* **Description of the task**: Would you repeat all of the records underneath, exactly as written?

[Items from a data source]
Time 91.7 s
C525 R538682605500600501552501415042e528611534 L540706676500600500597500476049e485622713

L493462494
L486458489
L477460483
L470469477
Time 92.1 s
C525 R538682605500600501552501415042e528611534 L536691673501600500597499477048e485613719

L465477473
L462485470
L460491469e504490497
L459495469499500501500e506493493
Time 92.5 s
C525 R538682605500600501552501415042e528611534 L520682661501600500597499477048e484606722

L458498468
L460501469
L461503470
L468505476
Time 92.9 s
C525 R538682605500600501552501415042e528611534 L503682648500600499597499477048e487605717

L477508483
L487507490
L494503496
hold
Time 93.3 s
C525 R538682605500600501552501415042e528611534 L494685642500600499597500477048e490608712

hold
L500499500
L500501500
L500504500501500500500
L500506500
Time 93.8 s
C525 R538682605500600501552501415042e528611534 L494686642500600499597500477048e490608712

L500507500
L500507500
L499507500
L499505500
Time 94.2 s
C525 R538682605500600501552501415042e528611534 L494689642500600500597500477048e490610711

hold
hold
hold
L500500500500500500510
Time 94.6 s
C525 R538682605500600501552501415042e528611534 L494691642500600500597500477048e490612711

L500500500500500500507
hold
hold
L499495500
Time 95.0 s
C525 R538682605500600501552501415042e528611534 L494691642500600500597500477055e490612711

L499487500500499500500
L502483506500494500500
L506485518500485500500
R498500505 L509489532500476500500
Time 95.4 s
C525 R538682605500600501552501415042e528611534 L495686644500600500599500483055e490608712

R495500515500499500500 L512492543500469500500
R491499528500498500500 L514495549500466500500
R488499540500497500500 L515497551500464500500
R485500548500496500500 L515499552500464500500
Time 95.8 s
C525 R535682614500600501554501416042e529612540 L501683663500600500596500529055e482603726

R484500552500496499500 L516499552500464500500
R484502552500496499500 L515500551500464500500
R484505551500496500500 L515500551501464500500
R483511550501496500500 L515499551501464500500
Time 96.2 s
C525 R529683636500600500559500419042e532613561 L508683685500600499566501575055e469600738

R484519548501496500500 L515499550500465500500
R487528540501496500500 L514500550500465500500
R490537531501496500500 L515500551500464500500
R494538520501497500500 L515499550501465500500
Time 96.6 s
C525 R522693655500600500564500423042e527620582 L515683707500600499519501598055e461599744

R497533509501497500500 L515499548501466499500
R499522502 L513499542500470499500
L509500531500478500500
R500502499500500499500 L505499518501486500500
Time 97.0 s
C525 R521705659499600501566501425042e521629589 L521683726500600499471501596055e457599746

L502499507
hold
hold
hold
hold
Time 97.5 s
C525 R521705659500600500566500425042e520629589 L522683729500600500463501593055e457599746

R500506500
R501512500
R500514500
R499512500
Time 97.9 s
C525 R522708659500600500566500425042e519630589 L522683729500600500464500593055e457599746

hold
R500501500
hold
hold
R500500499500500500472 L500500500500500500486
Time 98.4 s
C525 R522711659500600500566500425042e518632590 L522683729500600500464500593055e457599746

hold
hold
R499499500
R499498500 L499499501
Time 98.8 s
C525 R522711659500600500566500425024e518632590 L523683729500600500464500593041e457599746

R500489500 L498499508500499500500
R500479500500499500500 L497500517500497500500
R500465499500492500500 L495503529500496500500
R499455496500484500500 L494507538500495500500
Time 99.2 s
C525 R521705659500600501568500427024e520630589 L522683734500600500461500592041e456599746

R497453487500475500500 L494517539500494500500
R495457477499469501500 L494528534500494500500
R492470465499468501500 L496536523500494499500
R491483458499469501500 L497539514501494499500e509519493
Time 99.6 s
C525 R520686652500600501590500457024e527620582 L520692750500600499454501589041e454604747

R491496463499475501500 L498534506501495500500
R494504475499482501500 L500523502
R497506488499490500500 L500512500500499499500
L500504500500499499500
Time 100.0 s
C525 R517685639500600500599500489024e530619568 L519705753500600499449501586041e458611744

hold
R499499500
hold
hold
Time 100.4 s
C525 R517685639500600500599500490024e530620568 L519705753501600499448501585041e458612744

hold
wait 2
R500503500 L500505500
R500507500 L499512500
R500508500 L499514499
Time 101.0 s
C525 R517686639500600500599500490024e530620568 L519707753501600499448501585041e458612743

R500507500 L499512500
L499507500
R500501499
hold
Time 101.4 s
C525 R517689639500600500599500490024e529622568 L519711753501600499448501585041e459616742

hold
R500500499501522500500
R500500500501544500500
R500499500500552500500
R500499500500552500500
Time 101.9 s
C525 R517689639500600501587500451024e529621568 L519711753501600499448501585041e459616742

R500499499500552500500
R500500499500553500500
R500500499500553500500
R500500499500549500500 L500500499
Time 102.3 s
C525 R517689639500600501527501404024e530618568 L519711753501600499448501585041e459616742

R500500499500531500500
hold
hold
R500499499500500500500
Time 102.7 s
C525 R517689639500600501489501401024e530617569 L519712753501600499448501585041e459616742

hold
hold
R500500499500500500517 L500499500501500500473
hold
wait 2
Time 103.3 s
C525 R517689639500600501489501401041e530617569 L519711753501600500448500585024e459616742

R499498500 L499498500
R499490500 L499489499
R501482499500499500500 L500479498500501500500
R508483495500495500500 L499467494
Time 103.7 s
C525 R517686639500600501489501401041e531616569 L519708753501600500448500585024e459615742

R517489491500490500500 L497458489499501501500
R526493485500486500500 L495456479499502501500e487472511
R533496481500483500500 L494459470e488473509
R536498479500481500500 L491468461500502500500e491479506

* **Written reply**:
Time 91.7 s
C525 R538682605500600501552501415042e528611534 L540706676500600500597500476049e485622713

L493462494
L486458489
L477460483
L470469477
Time 92.1 s
C525 R538682605500600501552501415042e528611534 L536691673501600500597499477048e485613719

L465477473
L462485470
L460491469e504490497
L459495469499500501500e506493493
Time 92.5 s
C525 R538682605500600501552501415042e528611534 L520682661501600500597499477048e484606722

L458498468
L460501469
L461503470
L468505476
Time 92.9 s
C525 R538682605500600501552501415042e528611534 L503682648500600499597499477048e487605717

L477508483
L487507490
L494503496
hold
Time 93.3 s
C525 R538682605500600501552501415042e528611534 L494685642500600499597500477048e490608712

hold
L500499500
L500501500
L500504500501500500500
L500506500
Time 93.8 s
C525 R538682605500600501552501415042e528611534 L494686642500600499597500477048e490608712

L500507500
L500507500
L499507500
L499505500
Time 94.2 s
C525 R538682605500600501552501415042e528611534 L494689642500600500597500477048e490610711

hold
hold
hold
L500500500500500500510
Time 94.6 s
C525 R538682605500600501552501415042e528611534 L494691642500600500597500477048e490612711

L500500500500500500507
hold
hold
L499495500
Time 95.0 s
C525 R538682605500600501552501415042e528611534 L494691642500600500597500477055e490612711

L499487500500499500500
L502483506500494500500
L506485518500485500500
R498500505 L509489532500476500500
Time 95.4 s
C525 R538682605500600501552501415042e528611534 L495686644500600500599500483055e490608712

R495500515500499500500 L512492543500469500500
R491499528500498500500 L514495549500466500500
R488499540500497500500 L515497551500464500500
R485500548500496500500 L515499552500464500500
Time 95.8 s
C525 R535682614500600501554501416042e529612540 L501683663500600500596500529055e482603726

R484500552500496499500 L516499552500464500500
R484502552500496499500 L515500551500464500500
R484505551500496500500 L515500551501464500500
R483511550501496500500 L515499551501464500500
Time 96.2 s
C525 R529683636500600500559500419042e532613561 L508683685500600499566501575055e469600738

R484519548501496500500 L515499550500465500500
R487528540501496500500 L514500550500465500500
R490537531501496500500 L515500551500464500500
R494538520501497500500 L515499550501465500500
Time 96.6 s
C525 R522693655500600500564500423042e527620582 L515683707500600499519501598055e461599744

R497533509501497500500 L515499548501466499500
R499522502 L513499542500470499500
L509500531500478500500
R500502499500500499500 L505499518501486500500
Time 97.0 s
C525 R521705659499600501566501425042e521629589 L521683726500600499471501596055e457599746

L502499507
hold
hold
hold
hold
Time 97.5 s
C525 R521705659500600500566500425042e520629589 L522683729500600500463501593055e457599746

R500506500
R501512500
R500514500
R499512500
Time 97.9 s
C525 R522708659500600500566500425042e519630589 L522683729500600500464500593055e457599746

hold
R500501500
hold
hold
R500500499500500500472 L500500500500500500486
Time 98.4 s
C525 R522711659500600500566500425042e518632590 L522683729500600500464500593055e457599746

hold
hold
R499499500
R499498500 L499499501
Time 98.8 s
C525 R522711659500600500566500425024e518632590 L523683729500600500464500593041e457599746

R500489500 L498499508500499500500
R500479500500499500500 L497500517500497500500
R500465499500492500500 L495503529500496500500
R499455496500484500500 L494507538500495500500
Time 99.2 s
C525 R521705659500600501568500427024e520630589 L522683734500600500461500592041e456599746

R497453487500475500500 L494517539500494500500
R495457477499469501500 L494528534500494500500
R492470465499468501500 L496536523500494499500
R491483458499469501500 L497539514501494499500e509519493
Time 99.6 s
C525 R520686652500600501590500457024e527620582 L520692750500600499454501589041e454604747

R491496463499475501500 L498534506501495500500
R494504475499482501500 L500523502
R497506488499490500500 L500512500500499499500
L500504500500499499500
Time 100.0 s
C525 R517685639500600500599500489024e530619568 L519705753500600499449501586041e458611744

hold
R499499500
hold
hold
Time 100.4 s
C525 R517685639500600500599500490024e530620568 L519705753501600499448501585041e458612744

hold
wait 2
R500503500 L500505500
R500507500 L499512500
R500508500 L499514499
Time 101.0 s
C525 R517686639500600500599500490024e530620568 L519707753501600499448501585041e458612743

R500507500 L499512500
L499507500
R500501499
hold
Time 101.4 s
C525 R517689639500600500599500490024e529622568 L519711753501600499448501585041e459616742

hold
R500500499501522500500
R500500500501544500500
R500499500500552500500
R500499500500552500500
Time 101.9 s
C525 R517689639500600501587500451024e529621568 L519711753501600499448501585041e459616742

R500499499500552500500
R500500499500553500500
R500500499500553500500
R500500499500549500500 L500500499
Time 102.3 s
C525 R517689639500600501527501404024e530618568 L519711753501600499448501585041e459616742

R500500499500531500500
hold
hold
R500499499500500500500
Time 102.7 s
C525 R517689639500600501489501401024e530617569 L519712753501600499448501585041e459616742

hold
hold
R500500499500500500517 L500499500501500500473
hold
wait 2
Time 103.3 s
C525 R517689639500600501489501401041e530617569 L519711753501600500448500585024e459616742

R499498500 L499498500
R499490500 L499489499
R501482499500499500500 L500479498500501500500
R508483495500495500500 L499467494
Time 103.7 s
C525 R517686639500600501489501401041e531616569 L519708753501600500448500585024e459615742

R517489491500490500500 L497458489499501501500
R526493485500486500500 L495456479499502501500e487472511
R533496481500483500500 L494459470e488473509
R536498479500481500500 L491468461500502500500e491479506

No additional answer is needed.